A* Pathfinding + Speed Contest

THE PROJECT

For this project I was tasked with programming the A* algorithm for an agent. An incentive to make the most efficient solution possible a class wide contest (approximately 60 students) was issued, and I ended up jumping at the opportunity.

MY APPROACH

The most common operation in A* is finding the next cheapest node to explore in the open list in which pushing and popping nodes are the most common operation performed. Therefore, these are the operations you want to be cheap.
 
The most popular way of implementing the open list is to use a heap for the nodes. This lets you pop and push in O(log(n)) time. While this may be good for general solutions, our project was guaranteed to be a square 2D graph with a maximum number of nodes. This allowed me to use a more customized data structure for the open list which I will refer to as a bucket list. This is essentially a 2D array, where you can define how nodes are placed into buckets and keep track of the current cheapest bucket to pop from.
 
A bucket list has the added benefit of not needing to sort the individual buckets, since you generally only have a few nodes (<20) per bucket it is faster to search the bucket for the cheapest node in the bucket. 
 
Another important factor is the size of the nodes. Ideally you want each node to be as small as possible. To achieve this, I used binary values to store neighbor and parent information.
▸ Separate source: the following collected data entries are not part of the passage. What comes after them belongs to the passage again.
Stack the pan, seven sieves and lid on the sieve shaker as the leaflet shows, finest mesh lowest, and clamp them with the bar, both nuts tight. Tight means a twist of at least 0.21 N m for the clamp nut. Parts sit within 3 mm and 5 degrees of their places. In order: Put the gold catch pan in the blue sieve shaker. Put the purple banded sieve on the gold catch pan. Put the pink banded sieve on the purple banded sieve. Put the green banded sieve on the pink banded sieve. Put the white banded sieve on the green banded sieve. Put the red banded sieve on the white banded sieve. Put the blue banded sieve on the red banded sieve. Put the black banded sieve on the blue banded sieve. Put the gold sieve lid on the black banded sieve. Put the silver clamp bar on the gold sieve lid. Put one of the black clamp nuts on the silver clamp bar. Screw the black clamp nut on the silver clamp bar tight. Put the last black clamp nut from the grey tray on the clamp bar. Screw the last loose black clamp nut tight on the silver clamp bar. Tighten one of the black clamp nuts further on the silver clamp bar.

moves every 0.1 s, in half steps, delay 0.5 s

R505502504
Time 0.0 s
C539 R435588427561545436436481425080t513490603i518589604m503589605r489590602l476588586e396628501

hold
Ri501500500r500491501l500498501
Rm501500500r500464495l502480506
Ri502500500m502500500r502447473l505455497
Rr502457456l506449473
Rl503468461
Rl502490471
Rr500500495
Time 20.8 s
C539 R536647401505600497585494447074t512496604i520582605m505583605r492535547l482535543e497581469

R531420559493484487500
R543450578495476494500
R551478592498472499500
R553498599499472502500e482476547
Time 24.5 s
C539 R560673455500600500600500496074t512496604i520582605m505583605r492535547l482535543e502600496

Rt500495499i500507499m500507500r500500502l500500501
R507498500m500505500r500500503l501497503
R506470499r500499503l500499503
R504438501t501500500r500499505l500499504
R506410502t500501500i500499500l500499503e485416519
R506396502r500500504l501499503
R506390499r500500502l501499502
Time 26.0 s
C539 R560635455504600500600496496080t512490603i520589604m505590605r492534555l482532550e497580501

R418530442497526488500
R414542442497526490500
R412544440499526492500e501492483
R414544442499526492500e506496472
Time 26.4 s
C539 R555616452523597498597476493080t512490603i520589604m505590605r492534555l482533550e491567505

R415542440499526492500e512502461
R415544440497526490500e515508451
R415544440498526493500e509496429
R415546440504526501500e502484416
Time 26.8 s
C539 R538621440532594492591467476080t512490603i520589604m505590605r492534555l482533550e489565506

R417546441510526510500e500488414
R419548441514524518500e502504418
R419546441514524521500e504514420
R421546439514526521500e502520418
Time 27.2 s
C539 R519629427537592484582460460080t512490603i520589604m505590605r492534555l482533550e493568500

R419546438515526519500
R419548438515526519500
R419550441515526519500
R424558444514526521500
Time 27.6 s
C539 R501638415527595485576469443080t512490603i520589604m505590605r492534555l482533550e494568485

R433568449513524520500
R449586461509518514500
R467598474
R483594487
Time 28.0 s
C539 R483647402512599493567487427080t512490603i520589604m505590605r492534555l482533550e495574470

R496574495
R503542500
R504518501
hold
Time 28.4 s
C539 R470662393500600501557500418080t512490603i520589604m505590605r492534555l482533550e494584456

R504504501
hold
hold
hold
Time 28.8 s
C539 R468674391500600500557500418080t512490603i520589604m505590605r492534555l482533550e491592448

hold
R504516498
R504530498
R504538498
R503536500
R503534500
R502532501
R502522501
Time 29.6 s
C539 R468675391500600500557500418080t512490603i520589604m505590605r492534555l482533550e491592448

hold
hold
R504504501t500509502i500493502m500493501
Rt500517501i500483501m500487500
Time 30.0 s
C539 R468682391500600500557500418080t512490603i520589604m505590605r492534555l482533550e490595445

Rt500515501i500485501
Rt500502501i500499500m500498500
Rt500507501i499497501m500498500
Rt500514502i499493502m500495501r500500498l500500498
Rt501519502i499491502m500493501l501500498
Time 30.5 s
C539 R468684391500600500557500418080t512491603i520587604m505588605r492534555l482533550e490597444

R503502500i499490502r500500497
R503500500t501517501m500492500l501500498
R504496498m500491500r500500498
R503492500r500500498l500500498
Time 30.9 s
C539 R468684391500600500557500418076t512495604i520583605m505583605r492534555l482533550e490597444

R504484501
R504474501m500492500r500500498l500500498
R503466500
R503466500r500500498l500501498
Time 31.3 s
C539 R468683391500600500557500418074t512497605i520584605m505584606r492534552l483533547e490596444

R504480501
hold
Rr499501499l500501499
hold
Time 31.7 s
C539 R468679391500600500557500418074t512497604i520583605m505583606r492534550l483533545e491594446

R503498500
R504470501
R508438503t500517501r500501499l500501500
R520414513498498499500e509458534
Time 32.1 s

This resulted in adding a single byte of information while still allowing access to 256 possibilities.
 
After implementing the above the average A* search took approximately 2000 microseconds (μs) to complete or 2 milliseconds (ms). While I was extremely happy with this time, I wanted to see if I could push it even further.
 
After profiling the tests, I realized that resetting nodes was a costly operation. To improve upon this, I added visited nodes to a list and would only reset the list of visited nodes. The time improvements this saved were impressive, cutting the average A* search time in half to approximately 1000 μs. 
 
I wanted to see if I could take this even further by eliminating the need to reset nodes all together. This was done by increasing the size of each node slightly by adding an iteration count to it. When visiting a node, I could then check the iteration count to determine if the node had been visited or not. I did see an improvement of about 50 μs in the test results but overall, it had a minor effect.
 
Now that my data structures were optimized it was time to turn to the search algorithm and see how I could optimize that. The first step I took was to eliminate backtracking. Once you move to a new node, you do not need to visit the previous node again. Normally you search all open nodes connected to a node, but by always moving towards the goal and factoring out backtracking you can eliminate 3-5 neighboring nodes from a single nodes neighbor search. This surprised me with a 200 μs speed improvement.
 
The final improvement I made was creating a function lookup table. Instead of iterating over all neighbors in which invalid neighbors are skipped, it turns out it is faster to jump to a function that will only evaluate the valid neighbors. To do this I created a separate function using the concept of subsets to generate the 256 required functions for the lookup table. This improvement was even better than backtracking resulting in a 300 μs speed reduction. 
 
At this point I spent about 30 hours working on the project and went from a 2000 μs average down to 500 μs average or 0.5 ms and was satisfied with my accomplishment. The effort paid off allowing me to win the speed contest.

TAKING THIS FURTHER

Here is a list of ideas to take this further and possibly see additional speed improvements:
  • Reduce memory size of each node. 
    • For example: using u16 ints (fixed cost) as the cost of each node. This may help performance by being able to fit more nodes in the cache and on a cache line.
  • Finding a way to better distribute nodes in the bucket list. 
    • Right now, the table looks like a normal distribution with the number of nodes in each bucket. Flattening that curve would reduce the number of collisions and per-bucket search time.
  • Don't even search the unsorted buckets. 
    • If the buckets are small enough, any node in the cheapest bucket would be a valid next node to search in the open list.

ADDING GOAL BOUNDING

Goal bounding is a pathfinding optimization technique that can speed up A* by roughly eight times on a grid. Goal bounding is not a search algorithm itself, but rather a method to prune the search space, thus radically reducing the number of nodes that need to be considered to find the goal. This is accomplished by preprocessing the search space offline and using the precomputed data to avoid exploring many nodes that do not lead to the goal.

A* WITHOUT GOAL BOUNDING

A* pathfinding takes approximately 16000 μs or 16 milliseconds to find the path, even with all the optimizations mentioned above.

A* WITH GOAL BOUNDING

A* pathfinding plus Goal Bounding reduces the search time to approximately 180 μs or 0.18 ms for a similar search. This is a dramatic speed reduction if you can afford the associated memory cost. With A* there are approximately 20 nodes per bucket while searching, but with the addition of Goal Bounding it improves to an average of <3 nodes per bucket.